Joli et bien conduit.

 2  X. MONTSALVATGE - Deux chansons nègres : Cancion de cuna para dormir a un negrito; Canto negro

Joli, mais un peu couverte par le piano dans la deuxième chanson.


 
5) Marie-Bénédicte SOUQUET, soprano Damien LEHMAN : piano
Damien GUILLON : clavecin
Lucas GUIMARAES PERES : viole de gambe
Stéphanie SCHILLINGER : traverso
 
 2  L. ARDITI - Il bacio : «Sulle labbre»

Voix légère et "tirée", peu en corps. Aigu final physiquement tassé et vocalement crié.

 1  A. THOMAS - Hamlet : «A vos jeux, mes amis»

Respiration haute et superficielle. Émission en expiration, trop large par rapport au soutien quasi inexistant, et du coup détimbrée. Aigus désagréables, stridents, dépourvus de toute rondeur.

 2  F. POULENC - Tel jour telle nuit : Une ruine coquille vide

Voix non soutenue, qui "bouge" donc dès qu'elle veut donner un peu d'intensité.

 4  D. LEHMAN - Les Rocodis et les Nigidus : «Ce qui étonne en eux c'est un fond rin-rin»

Voix parlée grave et bien posée. N'y a-t-il pas là une voie à explorer pour découvrir une voix chantée?
Morceau mal écrit pour la voix par le choix des voyelles placées sur les aigus.

 3  G.F. HAENDEL - La Resurrezione : «D'amor fù consiglio»

Marche de manière très raide pour traverser la scène avec ses chaussures à talons.
Voix droite et détimbrée, anémique. Morceau insignifiant.

 1  W.A. MOZART - La Flûte enchantée : «Der Hölle Rache»

N'est pas une colorature dramatique.

 2  H. WOLF - Die Spröde : «An dem reinsten Frühlings Morgen»; Die Bekehrte : «Bei dem Glanz der Abendröte»

Quelques sons aigus presque connectés. Ensemble inconsistant.

 1  L. BERNSTEIN - Candide : «Glitter and Be Gay»

Bon jeu. Voix inégale.
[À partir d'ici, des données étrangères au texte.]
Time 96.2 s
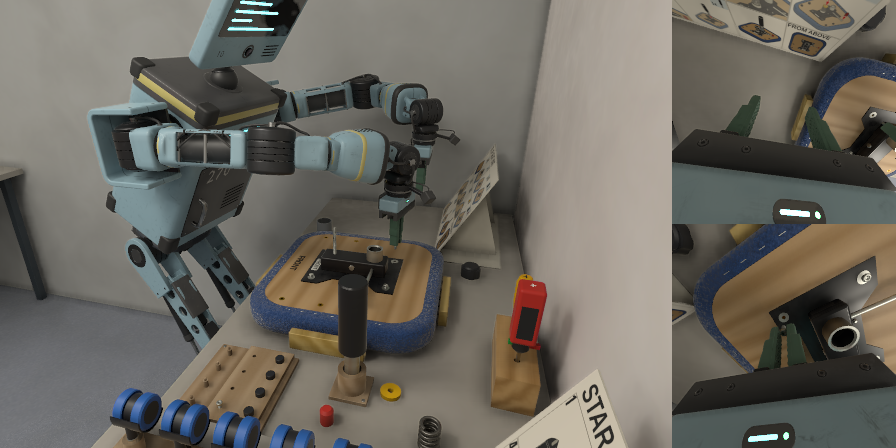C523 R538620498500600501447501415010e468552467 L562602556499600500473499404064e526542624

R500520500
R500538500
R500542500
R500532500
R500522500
Suraigus droits et graves peu sonores.


 
Conclusion

Marc Mauillon devrait rejoindre rapidement sur scène les quelques chanteurs à forte personnalité qui ont éclos en France ces dernières années. Si d'autres candidats présentent un potentiel, il est dommage et peut-être inquiétant qu'ils n'aient pas encore réussi à l'épanouir en trois ou quatre années d'études complètes au CNSMDP, dans un environnement privilégié dégagé de tout souci matériel.

La participation d'instrumentistes, en particulier baroques, met les candidats en valeur, leur permet de manifester leur souplesse musicale et stylistique et rend leurs récitals moins monotones pour le public.
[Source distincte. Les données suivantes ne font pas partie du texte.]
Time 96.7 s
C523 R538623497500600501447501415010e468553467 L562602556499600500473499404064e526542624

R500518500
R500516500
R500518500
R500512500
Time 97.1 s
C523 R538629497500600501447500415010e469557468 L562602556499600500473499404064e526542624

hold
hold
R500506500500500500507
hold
Les choix contemporains de tous les candidats sont excellents et en révèlent des facettes que le répertoire standard laisserait dans l'ombre, au point que l'on se demande pourquoi les candidats ne vont pas au-delà du minimum imposé d'une pièce contemporaine.

La posture, la respiration et la coordination physique globale des candidats de sexe féminin sont étonnamment déficientes. On se demande quelles traditions obsolètes, quels contre-sens physiologiques et fonctionnels ou quels blocages psychologiques peuvent expliquer cela. à moins que les candidates ne s'habituent pas suffisamment à l'avance à chanter dans les robes et sur les talons qu'elles jugent nécessaires de porter le jour du prix?